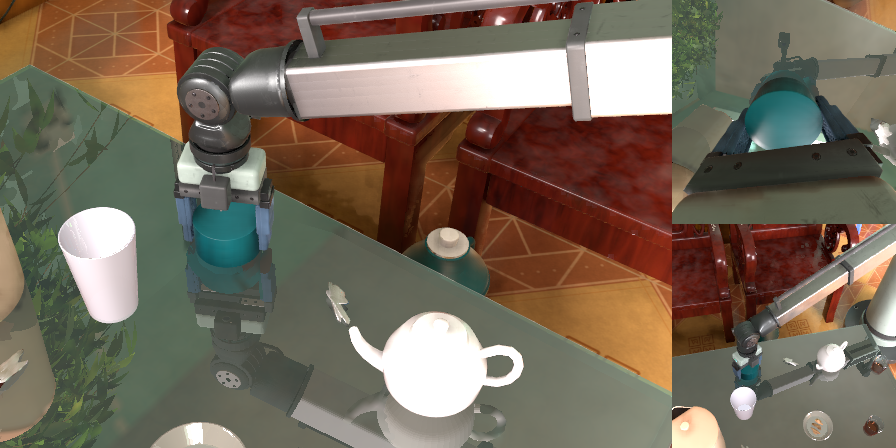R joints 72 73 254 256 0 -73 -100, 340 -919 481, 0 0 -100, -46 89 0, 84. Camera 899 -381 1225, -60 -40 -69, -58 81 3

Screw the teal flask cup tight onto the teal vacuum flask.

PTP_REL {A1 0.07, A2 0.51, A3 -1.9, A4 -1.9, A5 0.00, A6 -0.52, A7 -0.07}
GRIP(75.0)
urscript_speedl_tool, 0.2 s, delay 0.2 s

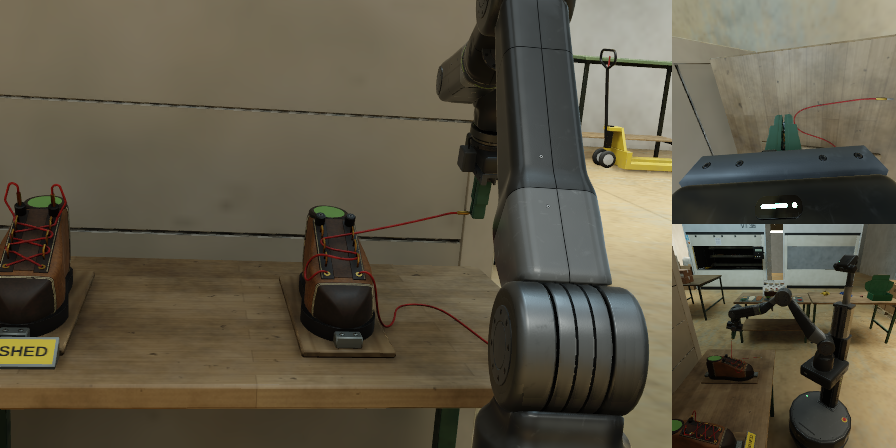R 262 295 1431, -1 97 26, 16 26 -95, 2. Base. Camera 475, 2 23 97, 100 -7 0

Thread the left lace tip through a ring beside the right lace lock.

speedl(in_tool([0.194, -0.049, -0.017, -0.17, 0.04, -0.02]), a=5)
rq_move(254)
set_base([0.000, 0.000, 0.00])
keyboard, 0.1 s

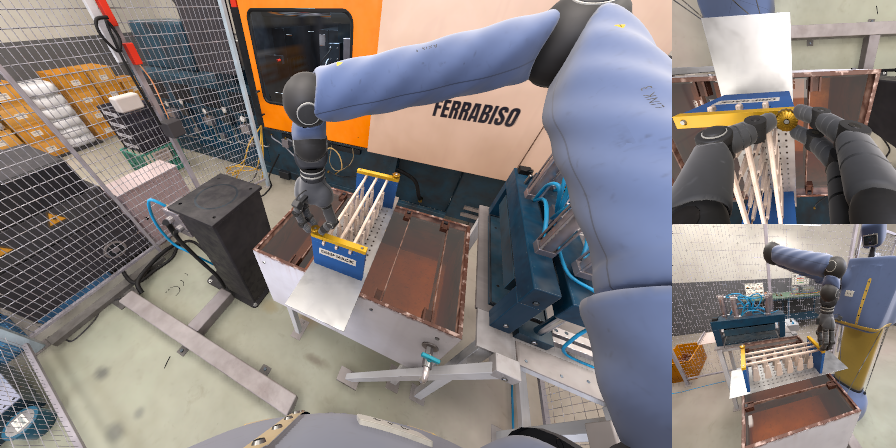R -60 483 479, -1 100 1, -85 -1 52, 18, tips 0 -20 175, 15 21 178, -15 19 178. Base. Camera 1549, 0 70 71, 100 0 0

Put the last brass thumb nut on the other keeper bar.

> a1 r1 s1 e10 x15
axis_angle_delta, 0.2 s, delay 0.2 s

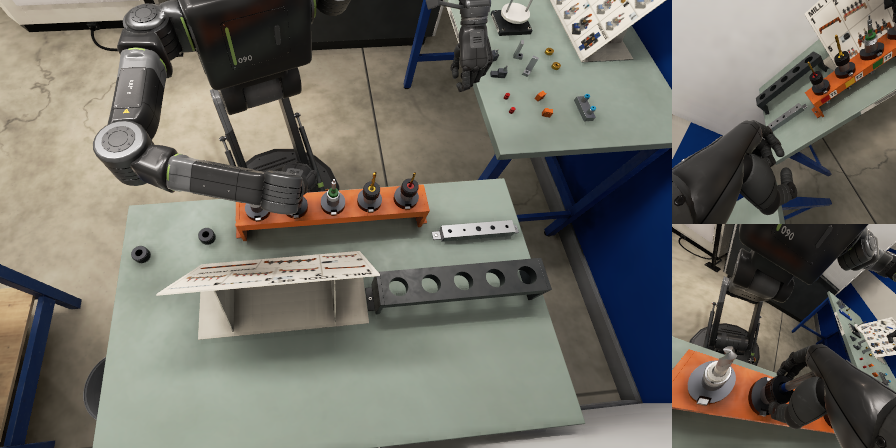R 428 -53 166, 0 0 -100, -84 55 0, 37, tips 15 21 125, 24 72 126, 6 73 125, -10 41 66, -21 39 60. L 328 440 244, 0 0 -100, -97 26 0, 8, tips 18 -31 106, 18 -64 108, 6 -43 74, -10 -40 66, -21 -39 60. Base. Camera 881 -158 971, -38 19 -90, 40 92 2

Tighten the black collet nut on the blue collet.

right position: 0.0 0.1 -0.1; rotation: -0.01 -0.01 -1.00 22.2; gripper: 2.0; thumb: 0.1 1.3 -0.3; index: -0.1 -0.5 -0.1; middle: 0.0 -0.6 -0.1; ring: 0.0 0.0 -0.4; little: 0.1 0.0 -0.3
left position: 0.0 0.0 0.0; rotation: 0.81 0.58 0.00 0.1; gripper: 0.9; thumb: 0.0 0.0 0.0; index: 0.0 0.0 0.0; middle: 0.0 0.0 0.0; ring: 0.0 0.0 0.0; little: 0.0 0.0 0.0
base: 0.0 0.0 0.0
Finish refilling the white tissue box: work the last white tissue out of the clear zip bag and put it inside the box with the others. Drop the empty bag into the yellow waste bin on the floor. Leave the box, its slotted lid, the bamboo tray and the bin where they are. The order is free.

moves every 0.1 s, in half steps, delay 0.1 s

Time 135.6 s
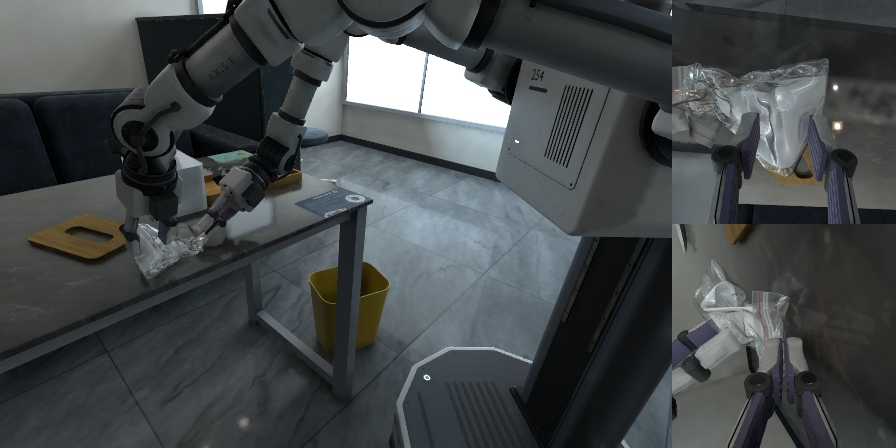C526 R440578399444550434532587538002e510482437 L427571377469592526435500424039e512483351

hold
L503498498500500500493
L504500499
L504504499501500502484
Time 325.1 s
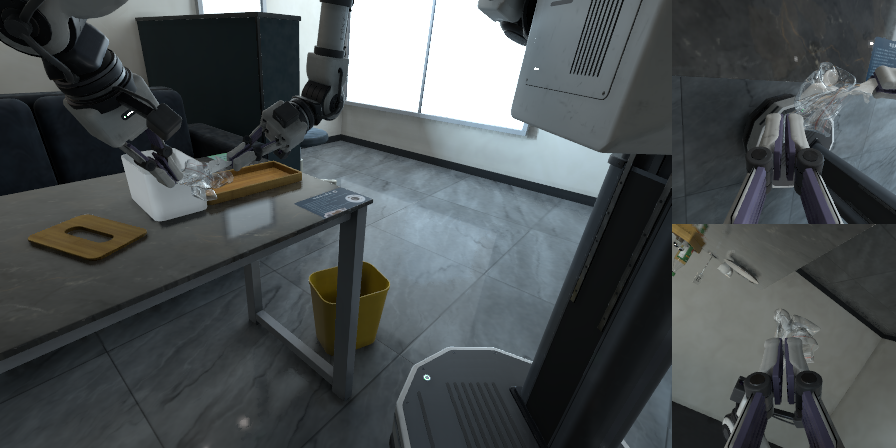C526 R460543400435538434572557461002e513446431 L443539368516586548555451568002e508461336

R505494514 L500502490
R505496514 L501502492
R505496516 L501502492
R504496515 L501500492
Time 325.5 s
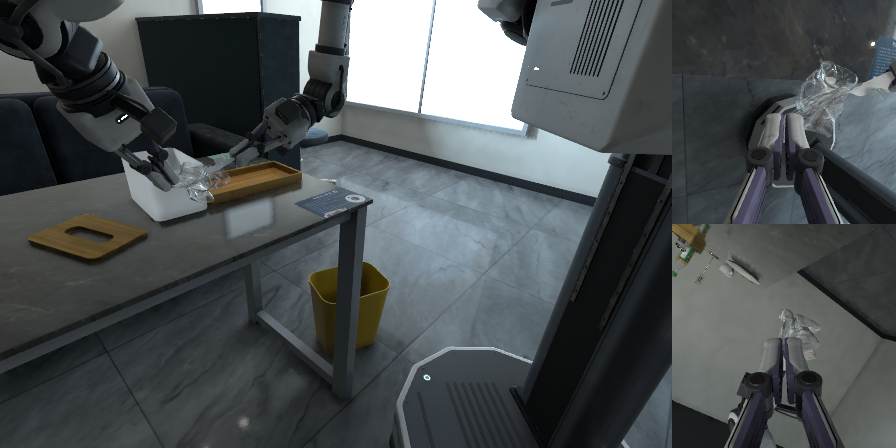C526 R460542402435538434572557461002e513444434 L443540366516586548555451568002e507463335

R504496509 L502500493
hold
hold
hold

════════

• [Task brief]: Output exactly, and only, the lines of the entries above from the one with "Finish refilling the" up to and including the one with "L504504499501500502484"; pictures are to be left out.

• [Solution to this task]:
Finish refilling the white tissue box: work the last white tissue out of the clear zip bag and put it inside the box with the others. Drop the empty bag into the yellow waste bin on the floor. Leave the box, its slotted lid, the bamboo tray and the bin where they are. The order is free.

moves every 0.1 s, in half steps, delay 0.1 s

Time 135.6 s
C526 R440578399444550434532587538002e510482437 L427571377469592526435500424039e512483351

hold
L503498498500500500493
L504500499
L504504499501500502484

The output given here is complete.